Les règles spécifiques qui régissent l'indemnisation des accidents du travail et maladies professionnelles limitent cette dernière. Cette limitation découle de deux principes : le principe de la réparation forfaitaire et le principe de l'immunité de l'employeur. Le second de ces principes s'exprime dans l'impossibilité pour le salarié d'exercer une action contre son employeur sur le fondement du droit de la responsabilité civile pour obtenir une indemnisation complémentaire à celle que lui offre la législation professionnelle. Cependant, le principe d'immunité de l'employeur n'exclut pas toute action sur le fondement de la responsabilité civile : un arrêt de la Chambre sociale de la Cour de cassation, en date du 15 novembre 2006, est l'occasion de le préciser.

Résumé

La législation sur les accidents du travail et maladies professionnelles ne fait pas obstacle à l'attribution de dommages-intérêts au salarié en réparation du préjudice que lui a causé le harcèlement moral dont il a été victime antérieurement à la prise en charge de son affection par la Sécurité sociale.

Décision

Cass. soc., 15 novembre 2006, n° 05-41.489, Société UFP international, FS-P+B (N° Lexbase : A3457DST)

Rejet (CA Paris, 18ème ch., sect. C, 20 janvier 2005, n° 04/30920, M. Pascal Goffin c/ SA UFP International N° Lexbase : A0606DHW)

Texte concerné : CSS, art. L. 451-1 (N° Lexbase : L4467ADS).

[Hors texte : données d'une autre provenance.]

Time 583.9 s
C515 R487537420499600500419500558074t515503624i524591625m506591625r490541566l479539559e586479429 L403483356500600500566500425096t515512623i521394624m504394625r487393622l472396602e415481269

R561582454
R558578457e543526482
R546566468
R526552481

Mots-clefs : arrêt de travail ; inaptitude ; délégué syndical ; maladie professionnelle ; harcèlement moral ; dommages et intérêts ; immunité de l'employeur (limites).

Lien bases :

Faits

Directeur commercial au sein de la société UFP international, M. Pascal Goffin a été en arrêt de travail du 15 avril au 30 juin 2002, puis déclaré inapte à son poste et à tout autre poste dans l'entreprise le 1er juillet 2002. Enfin, le salarié a été licencié le 26 août 2002, après autorisation de l'inspecteur du travail, compte tenu de sa qualité de délégué syndical. Le 20 mars 2003, la caisse primaire d'assurance maladie a pris en charge au titre de la législation professionnelle son affection déclarée le 24 mai 2002. Le salarié a, alors, saisi la juridiction prud'homale pour obtenir des dommages et intérêts pour les faits commis par son employeur antérieurement à la déclaration de sa maladie. Dans un arrêt en date du 20 janvier 2005, la cour d'appel de Paris a condamné l'employeur au paiement de dommages et intérêts pour harcèlement moral. Cet arrêt a fait l'objet d'un pourvoi en cassation de l'employeur sur lequel la Chambre sociale se prononce dans l'arrêt commenté du 15 novembre 2006.

Solution

1. Rejet.

2."[...] la législation sur les accidents du travail et maladies professionnelles ne fait pas obstacle à l'attribution de dommages et intérêts au salarié en réparation du préjudice que lui a causé le harcèlement moral dont il a été victime antérieurement à la prise en charge de son affection par la Sécurité sociale [...]".

Commentaire

Dans la droite ligne du compromis historique issu de la loi du 9 avril 1898, l'indemnisation des accidents du travail et maladies professionnelles revêt des caractères spécifiques eu égard aux principes classiques du droit de la responsabilité civile. Ainsi, on le sait, l'indemnisation est tout d'abord forfaitaire, caractère qui se démarque du principe de réparation intégrale des préjudices qui prévaut en droit de la responsabilité civile. L'indemnisation est, également, spécifique du fait de son caractère automatique. Plus exactement, la victime n'a pas à établir de faute, seule lui incombe la preuve de l'existence d'un risque professionnel. Ce second caractère est assorti d'une règle corollaire : celle de l'immunité de l'employeur. L'affaire, objet de l'arrêt rendu le 15 novembre 2006 par la Chambre sociale de la Cour de cassation, intéresse le second caractère de l'indemnisation des risques professionnels et son principe corollaire d'immunité de l'employeur.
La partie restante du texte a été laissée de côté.